Idris Kadded

Personal information
- Full name: Idris Kadded Benoit
- Date of birth: 2 November 1998 (age 27)
- Place of birth: Lyon, France
- Height: 1.80 m (5 ft 11 in)
- Position: Forward

Team information
- Current team: Montreuil FC

Youth career
- Nice

Senior career*
- Years: Team / Apps / (Gls)
- 2016–2017: Nice II / 1 / (0)
- 2017–2018: FC Vaulx-en-Velin / 6 / (0)
- 2018: Dundee United / 1 / (0)
- 2019: Nottingham Forest / 0 / (0)
- 2019–2020: Red Star B / 0 / (0)
- 2020: Lusitanos Saint-Maur / 6 / (1)
- 2021–2022: FC 93 / 8 / (1)
- 2022–2023: Lusitanos Saint-Maur B
- 2023–2025: JA Drancy / 39 / (9)
- 2025–: Montreuil FC

= Idris Kadded =

French footballer (born 1998)

Idris Kadded Benoit (born 2 November 1998) is a French footballer who plays as a forward for Montreuil FC.

==Playing career==
Kadded was born in Lyon and played for Nice as a youth player. He made one appearance for the club's reserve team in National 2, against Hyères in January 2017. After being released by Nice, he joined Vaulx-en-Velin in National 3 prior to the 2017–18 season. Having made six league appearances without scoring, he went on trial to Scottish Championship club Dundee United in January 2018 and was subsequently offered a contract. Kadded signed as an amateur for the rest of the season with Dundee United on 20 January 2018, and made his debut the same day as a substitute in a Scottish Cup tie against Alloa Athletic. Manager Csaba László stated that, despite his amateur status, he would consider Kadded as a first team player.

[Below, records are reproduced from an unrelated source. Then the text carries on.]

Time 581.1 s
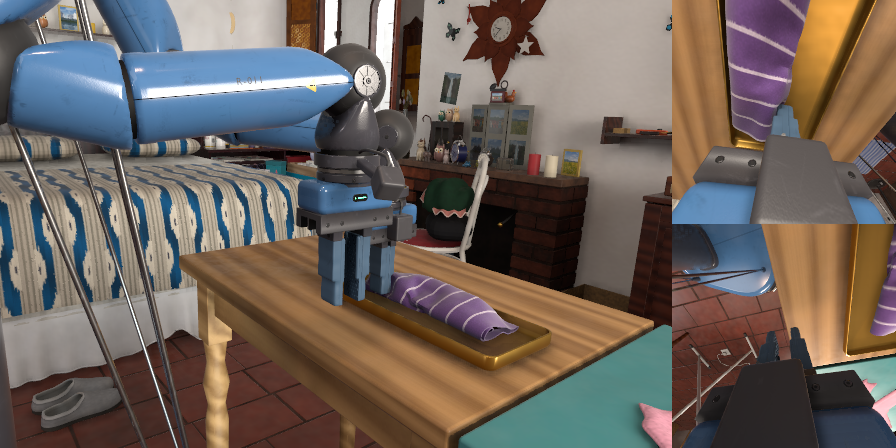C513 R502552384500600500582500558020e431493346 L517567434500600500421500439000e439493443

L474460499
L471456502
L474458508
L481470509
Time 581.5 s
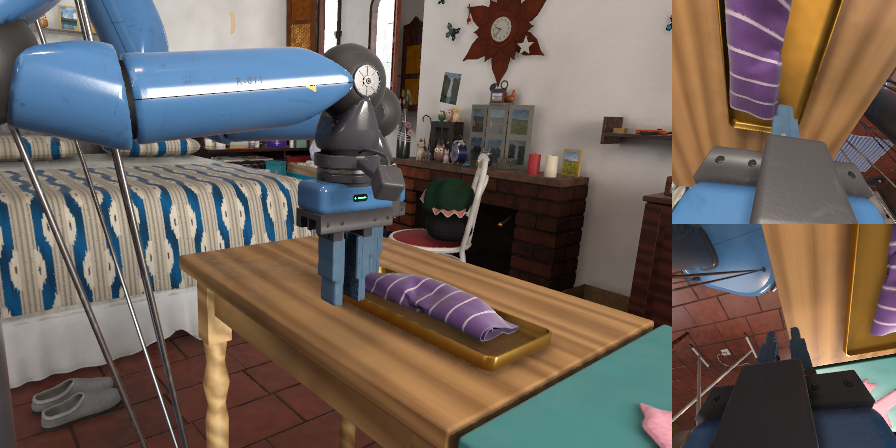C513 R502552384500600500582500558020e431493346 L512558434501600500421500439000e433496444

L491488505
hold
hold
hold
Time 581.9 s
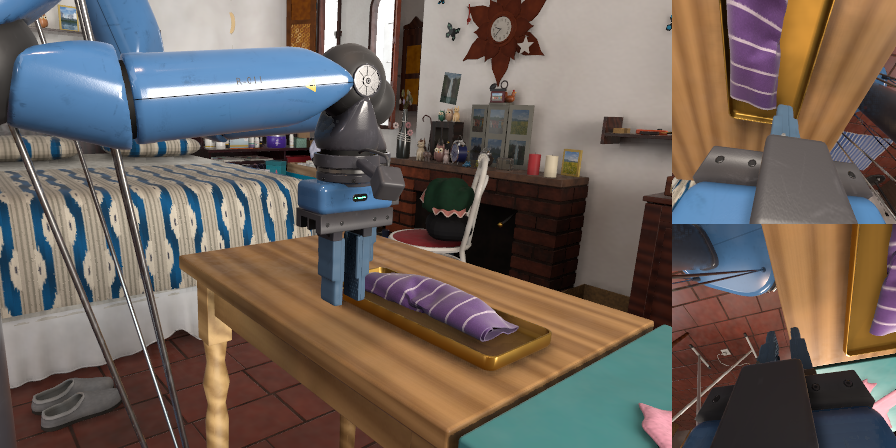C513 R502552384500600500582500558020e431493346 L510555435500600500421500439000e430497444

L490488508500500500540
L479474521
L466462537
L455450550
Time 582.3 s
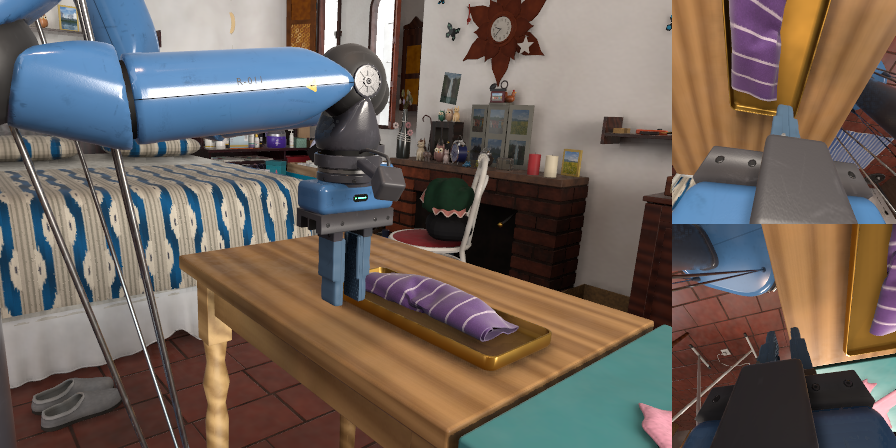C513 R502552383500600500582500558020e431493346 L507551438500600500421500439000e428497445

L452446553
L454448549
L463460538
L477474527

Kadded left the club at the end of the season, having made only one further substitute appearance.

On 1 January 2019, Kadded signed a six-month contract with Nottingham Forest.

After returning to France with Red Star B for a season, Kadded signed with Lusitanos Saint-Maur on 15 July 2020.

==Personal life==
Born in France, Kadded is of Algerian descent.